L'éruption a commencé le 14 janvier peu avant 8 heures du matin, heure locale, à environ 4 km au nord-est de Grindavik, dont les habitants avaient été préemptivement évacués.

Quelques heures plus tard, une deuxième fissure s'est ouverte à la périphérie de la ville et la lave s'est approchée des habitations.

Bien que situé à seulement 20 km au nord du site de l'éruption, l'aéroport international de Keflavik - le principal aéroport international d'Islande - reste ouvert et les vols continuent d'arriver et de partir. Les routes autour de Grindavik sont toutefois fermées.

Si vous prévoyez de vous rendre dans la zone touchée ou d'en revenir, voici tous les détails sur les conseils des gouvernements et des compagnies aériennes européennes.

Combien de temps durera l'éruption du volcan islandais ?

La communauté de Grindavik a déjà été évacuée en novembre à la suite d'une série de tremblements de terre qui ont ouvert de grandes fissures dans le sol entre la ville et Sýlingarfell, une petite montagne au nord.

Le volcan est finalement entré en éruption le 18 décembre et les habitants ont été autorisés à rentrer chez eux le 22 décembre.

Dans les semaines qui ont suivi, les secouristes ont construit des murs de défense autour de Grindavik, mais les barrières n'étaient pas terminées et la lave se dirige vers la ville, déclare le bureau météorologique.

Avant l'éruption du mois dernier, le système volcanique Svartsengi, au nord de Grindavik, était en sommeil depuis environ 780 ans. Le volcan se trouve à quelques kilomètres à l'ouest de Fagradalsfjall, qui a dormi pendant 6 000 ans avant de se réveiller en mars 2021.

Contrairement à l'événement précédent, l'éruption de dimanche à Svartsengi a produit un "flux très rapide" de lave qui s'est déplacé vers le sud en direction de Grindavik, explique Kristín Jónsdóttir du Met Office.

"Heureusement, nous avons reçu des avertissements, nous avons détecté une augmentation de l'activité sismique, et tout cela a été communiqué à la protection civile, de sorte que la ville de Grindavik a été évacuée", ajoute-t-elle.

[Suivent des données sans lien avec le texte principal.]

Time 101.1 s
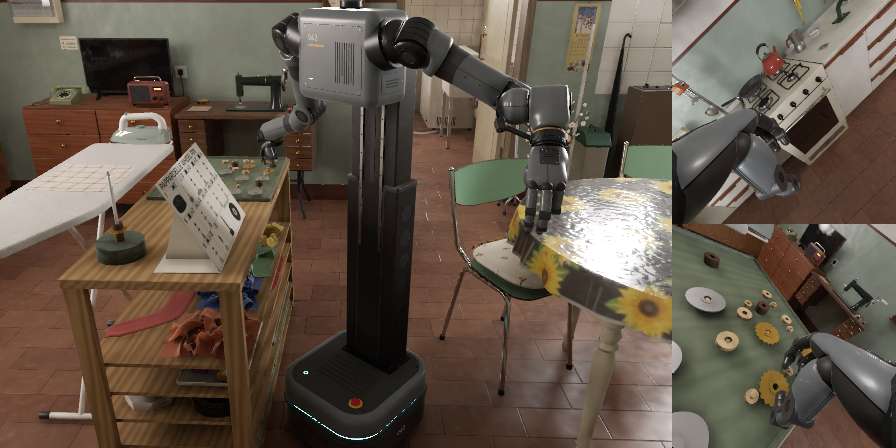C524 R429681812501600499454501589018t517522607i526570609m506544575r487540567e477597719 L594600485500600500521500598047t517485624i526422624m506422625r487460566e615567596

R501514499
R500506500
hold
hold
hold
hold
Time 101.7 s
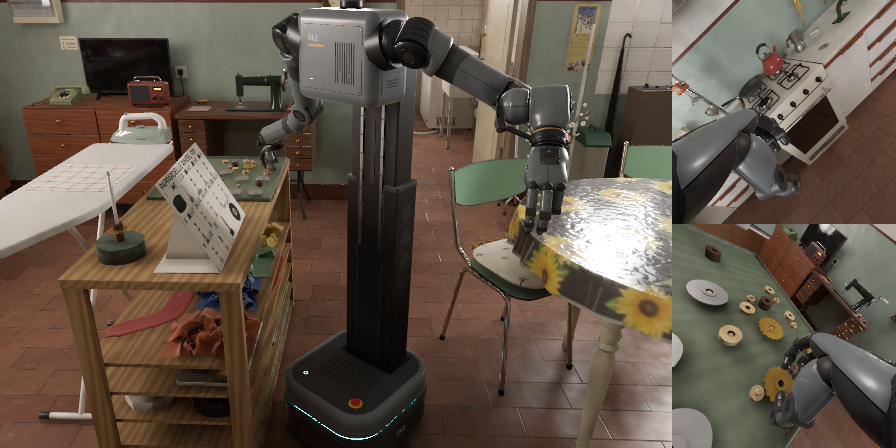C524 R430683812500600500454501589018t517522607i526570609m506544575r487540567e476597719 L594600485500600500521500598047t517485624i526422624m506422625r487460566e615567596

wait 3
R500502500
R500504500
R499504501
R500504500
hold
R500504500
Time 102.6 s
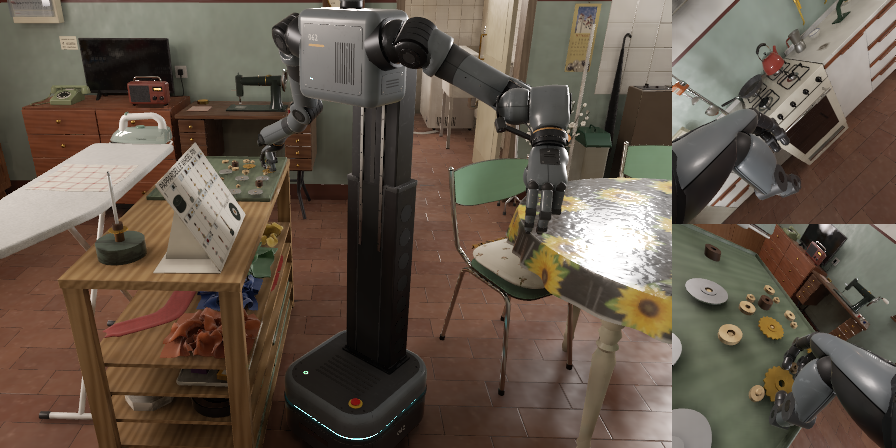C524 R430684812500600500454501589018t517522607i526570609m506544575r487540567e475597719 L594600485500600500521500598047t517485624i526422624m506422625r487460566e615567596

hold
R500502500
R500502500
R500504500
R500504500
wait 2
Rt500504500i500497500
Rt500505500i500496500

Lundi, les scientifiques ont déclaré que l'éruption semblait s'atténuer, mais qu'il était trop tôt pour déclarer que le danger était écarté.

Le président islandais Gudni Thorlacius Johannesson a déclaré lors d'une allocution télévisée dimanche dernier qu'une "période de bouleversements redoutables avait commencé sur la péninsule de Reykjanes", où un système volcanique longtemps dormant s'était réveillé.

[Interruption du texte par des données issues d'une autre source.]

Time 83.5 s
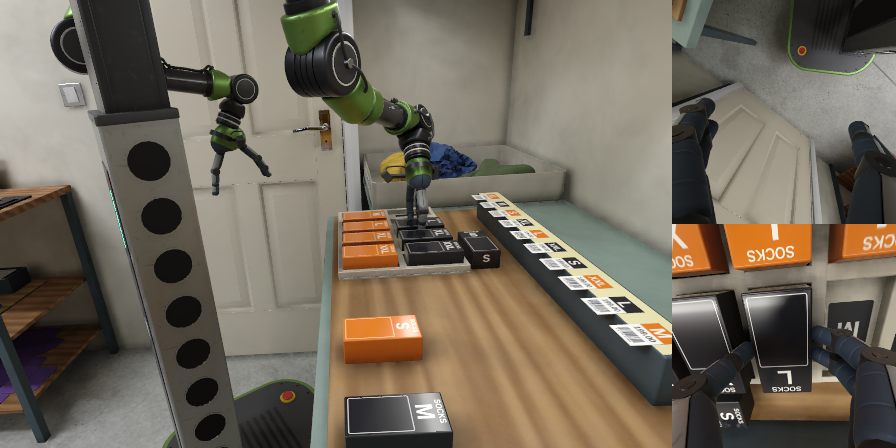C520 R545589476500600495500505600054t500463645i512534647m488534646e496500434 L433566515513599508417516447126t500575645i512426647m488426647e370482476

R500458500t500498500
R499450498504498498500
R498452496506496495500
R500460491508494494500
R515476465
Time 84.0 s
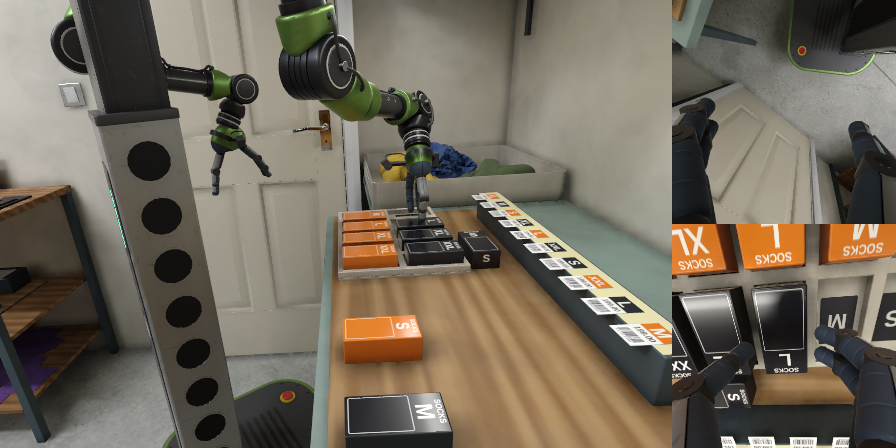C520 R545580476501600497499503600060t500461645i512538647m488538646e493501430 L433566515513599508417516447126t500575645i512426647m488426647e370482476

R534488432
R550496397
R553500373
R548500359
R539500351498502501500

L'éruption du volcan islandais "n'est pas une attraction touristique"

Les autorités islandaises ont déclaré l'état d'urgence en novembre après que des centaines de petits tremblements de terre ont secoué la péninsule de Reykjanes, la région la plus peuplée de l'île.

"Il ne s'agit pas d'une attraction touristique et vous devez l'observer de très loin", met en garde Vidir Reynisson, responsable de la protection civile et de la gestion des situations d'urgence en Islande, à la chaîne de télévision nationale RUV.

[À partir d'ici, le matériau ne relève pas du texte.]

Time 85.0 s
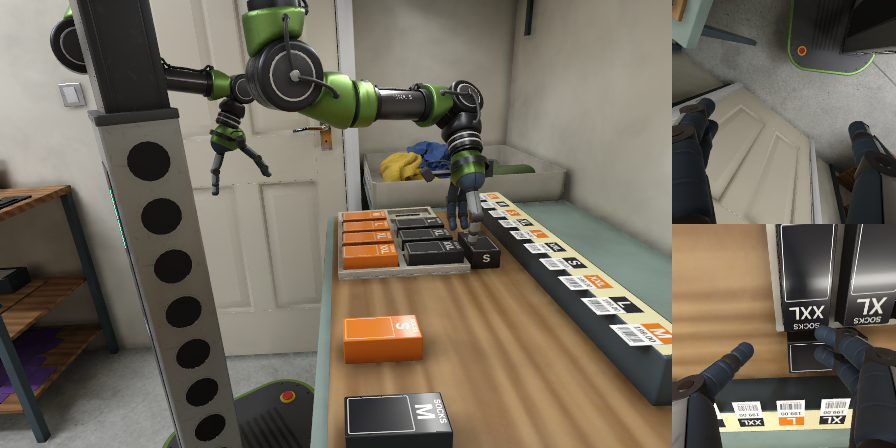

La fissure éruptive mesure environ 4 km de long, l'extrémité nord se trouvant juste à l'est de Stóra-Skógfell et l'extrémité sud juste à l'est de Sundhnúk.

Pourtant, il est difficile de résister à l'attrait de ce phénomène naturel spectaculaire. "C'est comme dans un film", déclare Robert Donald Forrester III, un touriste américain.

Pour les habitants de la région, les sentiments sont partagés. "La ville concernée [Grindavík] pourrait se retrouver sous la lave", déclare Ael Kermarec, un guide touristique français vivant en Islande. "C'est incroyable à voir, mais il y a un sentiment doux-amer en ce moment".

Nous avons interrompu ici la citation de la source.